Unfortunately it isn't always clear if you are calling a workflow or action directly. So, first things first, what is happening in Mistral? Let's list the workflow executions and the action executions.
A small gotcha; Unfortunately when we call Mistral actions directly they wont be stored in the Mistral database, and this wont show up in
mistral action-execution-list. This is because by default they will run synchronously and then the result isn't saved. We can tell Mistral to save the result, but then the action runs asynchronously, which defeats the purpose of calling actions directly. I am working to change this behaviour. Direct action calls can be seen in the Mistral log.
$ openstack workflow execution list $ openstack action execution list # or $ mistal execution-list $ mistal action-execution-list
These commands can be generally useful if you are waiting for something to finish and want to look for signs of progress.
The most important columns to pay attention to are the "Workflow name" and "State" in both. Then then "State info" in the execution list and the "Task name" in the action execution list.
Finding the error
Okay, so something has gone wrong. Maybe you have an error that mentions Mistral or you noticed an error state in either the execution list or action execution list.
First check the executions. If you have a Workflow in error state, then you often want to look at the action executions unless there is an error in the workflow itself. The output here should give us enough information to tell if the workflow is a problem or one of the actions.
mistral execution-list | grep "ERROR"; # Grab the execution ID from above. mistral execution-get $EXECUTION_ID; mistral execution-get-output $EXECUTION_ID;
Then check the actions. Often these are more useful to look at, but you first want to know which workflow execution you are debugging.
# Also look at the actions mistral action-execution-list; mistral action-execution-get-output $ACTION_ID;
NOTE: Sometimes an action execution is in the ERROR state, but that is expected.
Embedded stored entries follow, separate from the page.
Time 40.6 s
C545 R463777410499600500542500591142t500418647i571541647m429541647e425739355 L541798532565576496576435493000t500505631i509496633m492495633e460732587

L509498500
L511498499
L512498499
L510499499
For example, in some workflows we check if a swift container exists and it is an "ERROR" if it doesn't, but it just changes the Workflow logic.
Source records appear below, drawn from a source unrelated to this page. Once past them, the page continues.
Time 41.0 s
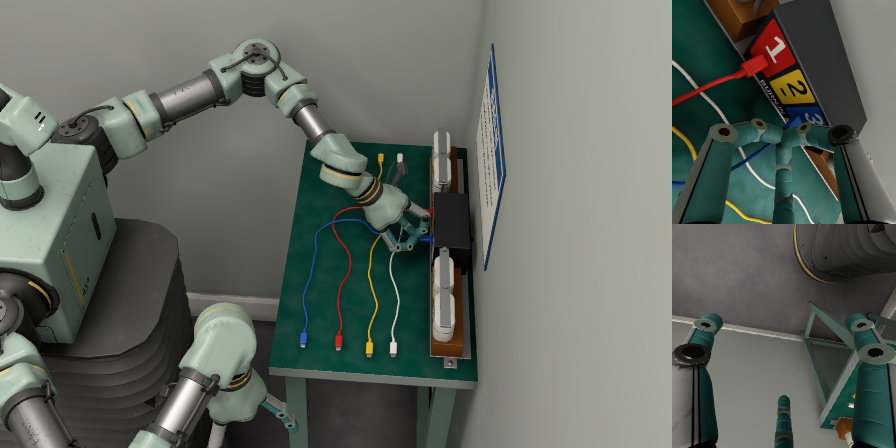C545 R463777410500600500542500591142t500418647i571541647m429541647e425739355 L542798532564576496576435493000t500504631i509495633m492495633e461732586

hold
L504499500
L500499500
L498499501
Hopefully this gives you some idea what is going on, but you may need to look into the Logs fo the full traceback...
The Mistral log is very detailed and useful for in depth debugging. To follow it and grep for messages from the TripleO actions, or ERROR's I find this very useful.
tail -f /var/log/mistral/mistral-server.log | grep "ERROR\|tripleo_common";
A couple of problems I've seen a few times and how they can be spotted.
- "Error response from Zaqar. Code: 503. Title: Service temporarily unavailable. Description: Messages could not be enqueued. Please try again in a few seconds.."
Sometimes workflows will fail when sending messages to Zaqar, this is how the result of a workflow is reported. Unfortunately this is hard to debug. You can usually safely retry the full workflow, or retry the individual task.
mistral task-list; # Find the ID for the failed task. mistral task-rerun $ID;
Hopefully we can resolve this issue: https://bugs.launchpad.net/tripleo/+bug/1626103
- Another problem? I shall add to this as they come up!